The subject device kit cases are reusable rigid containers, comprising a case bottom (or base), a removable inner tray, and tray lid (lid). The subject device kits are to be used to organize and protect instruments and accessories that are to be sterilized by the healthcare provider. The subject kit cases are manufactured in autoclavable polymer. The design of the subject devices includes grommets manufactured from medical grade silicone that retain the instruments within the tray. The subject device kit cases are provided nonsterile to the end-user.

Neodent prosthetic abutments are indicated to be used on Neodent implants to provide support for prosthetic structures for up to 6 months. They can be used in single- or two-stage procedures and they are intended to be placed out of occlusion.

The subject device is a temporary abutment composed of PEEK with a titanium alloy fixation screw.
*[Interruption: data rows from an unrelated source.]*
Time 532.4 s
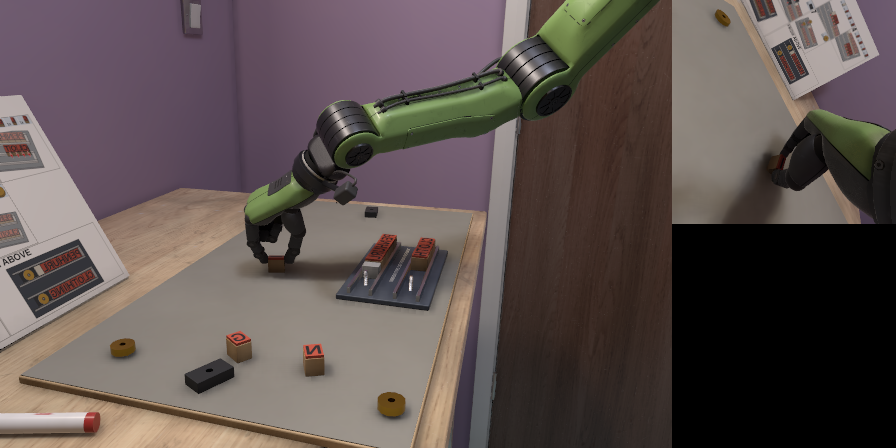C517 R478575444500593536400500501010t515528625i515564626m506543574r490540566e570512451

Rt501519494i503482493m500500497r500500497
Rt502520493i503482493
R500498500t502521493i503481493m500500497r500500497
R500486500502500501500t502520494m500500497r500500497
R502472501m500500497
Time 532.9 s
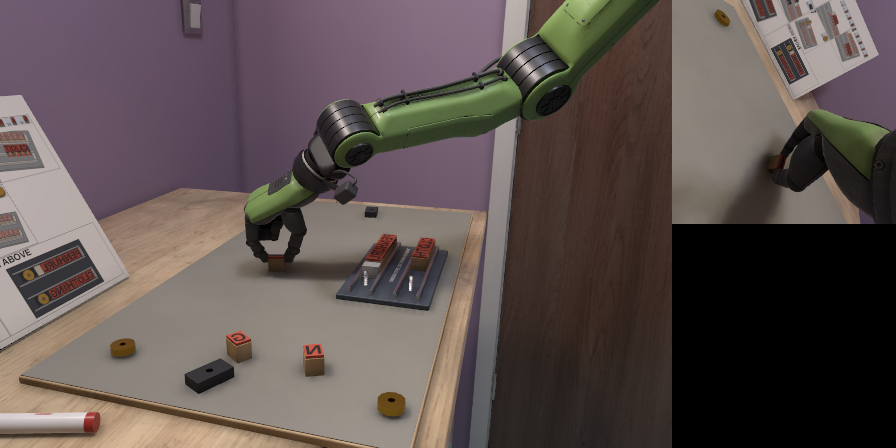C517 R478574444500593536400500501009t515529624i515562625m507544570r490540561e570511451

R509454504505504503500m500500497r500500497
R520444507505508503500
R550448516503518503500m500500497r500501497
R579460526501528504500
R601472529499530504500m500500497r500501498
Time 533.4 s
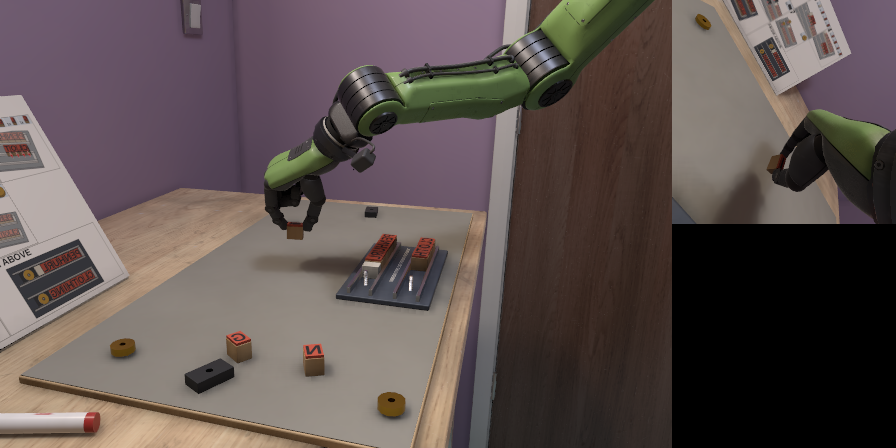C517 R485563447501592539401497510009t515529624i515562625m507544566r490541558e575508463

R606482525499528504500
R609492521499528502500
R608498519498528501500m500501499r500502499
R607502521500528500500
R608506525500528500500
The subject device is compatible with Neodent zirconia implant bodies with Zilock connection platform (K201491). - Intended for single use; - Provided sterile via Ethylene Oxide; - The subject devices are manufactured of PEEK (high performance polymer – specific for dental use) and are provided along with a screw manufactured of titanium alloy according to ASTM F136 standard; - . ZiLock prosthetic interface with internal indexer; - . Cylindrical format with a passing hole to fixate the screw.
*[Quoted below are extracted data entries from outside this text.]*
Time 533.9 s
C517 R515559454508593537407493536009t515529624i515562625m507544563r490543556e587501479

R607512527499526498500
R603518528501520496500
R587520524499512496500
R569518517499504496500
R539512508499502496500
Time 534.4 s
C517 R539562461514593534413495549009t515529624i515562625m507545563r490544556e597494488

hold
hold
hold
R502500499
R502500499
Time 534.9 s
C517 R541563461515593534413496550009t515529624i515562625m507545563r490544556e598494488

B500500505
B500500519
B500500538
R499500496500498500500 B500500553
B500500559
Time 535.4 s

Indications for Use for Zirconia Implants, Cover Screw and Healing Abutment: The Neodent Implant System is intended to be surgically placed in the bone of the upper or lower jaw to provide support for prosthetic devices, such as artificial teeth, to restore chewing function. It may be used with singlestage or two-stage surgical procedures, for single or multiple unit restorations, and may be loaded immediately when good primary stability is achieved and with physiological occlusal loading. Multiple teeth applications can be rigidly splinted. Indications for Use for Zirconia Bases: The Zirconia Base is an abutment placed over Neodent Zirconia Implants in order to provide support for patient-specific prosthetic restorations, such as copings or crowns. It may be used for cement- or screw retained single unit restorations. All digitally designed copings and/or crowns to be used with the Neodent Zirconia Base Abutment System are intended to be sent to Straumann for manufacture at a validated milling center.
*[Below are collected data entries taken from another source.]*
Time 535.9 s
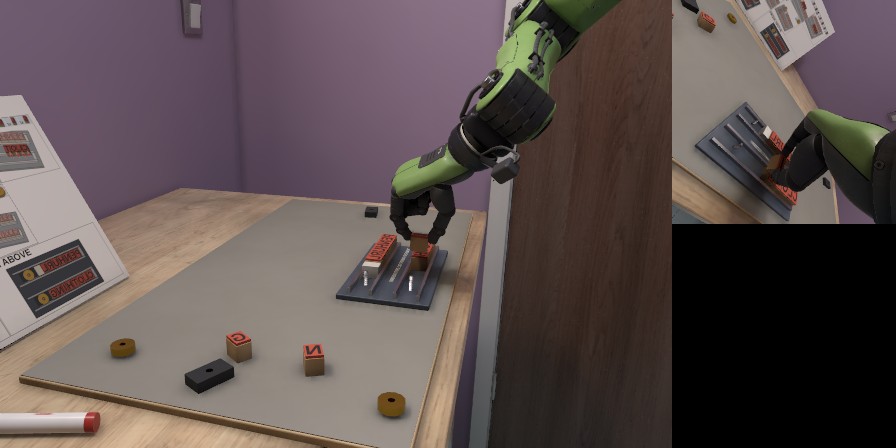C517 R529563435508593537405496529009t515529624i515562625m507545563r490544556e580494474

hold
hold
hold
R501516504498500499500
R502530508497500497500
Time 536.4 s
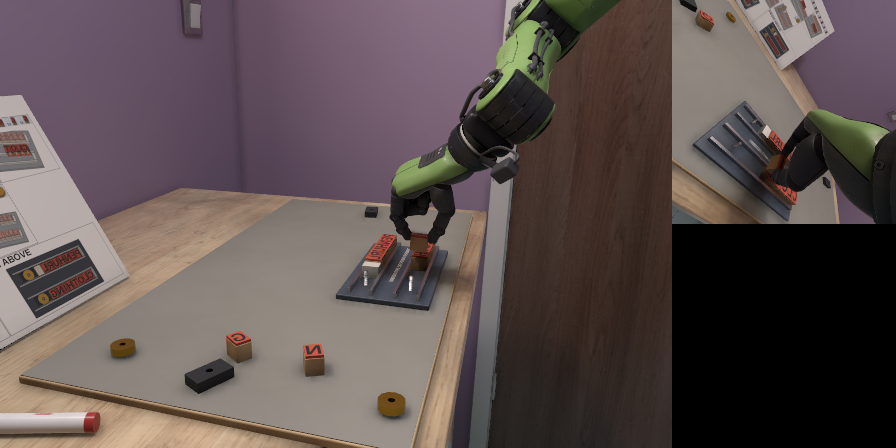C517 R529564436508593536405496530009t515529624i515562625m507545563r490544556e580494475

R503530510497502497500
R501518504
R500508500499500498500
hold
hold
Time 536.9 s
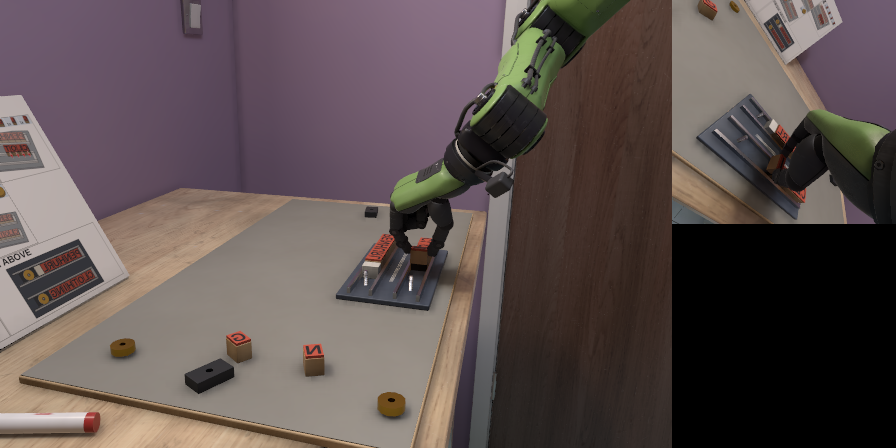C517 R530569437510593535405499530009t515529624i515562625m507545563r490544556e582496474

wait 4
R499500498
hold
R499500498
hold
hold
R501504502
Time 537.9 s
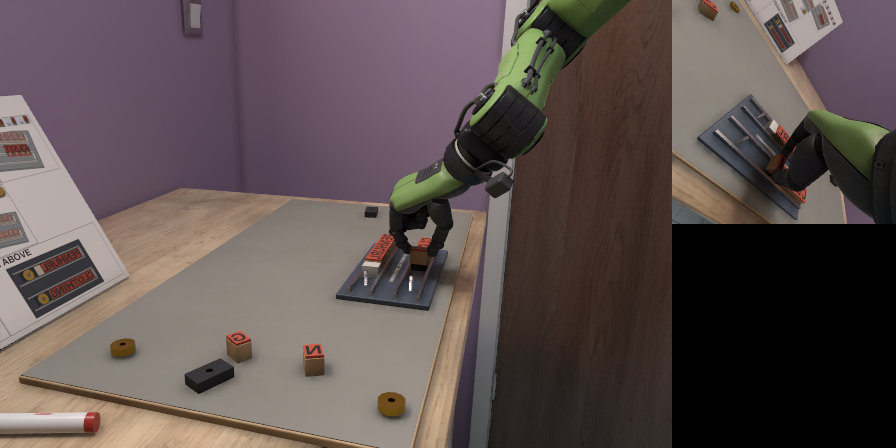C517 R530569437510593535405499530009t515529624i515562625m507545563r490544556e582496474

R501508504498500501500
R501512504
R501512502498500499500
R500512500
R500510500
- Intended for single use; - Zirconia implants provided sterile via Ethylene Oxide; Zirconia Base abutments are provided sterile but require end user sterilization via moist heat following cementation of the restoration and before use - All devices of Zirconia Implant System are manufactured of Y-TZP (Yttrium-stabilized zirconium dioxide), except for the Zirconia Implant Cover Screw and the Basal Screw, which is manufactured of titanium alloy according to ASTM F136 standard; - ZiLock prosthetic interface with internal indexer; - Apically tapered implant with trapezoidal thread profile; - Implant provided with sand-blasted, acid etched surface finish to facilitate osseointegration. - The final finished Zirconia Base abutments are two-piece abutments composed of a zirconia base bottom-half bonded to a CAD-CAM zirconia top-half.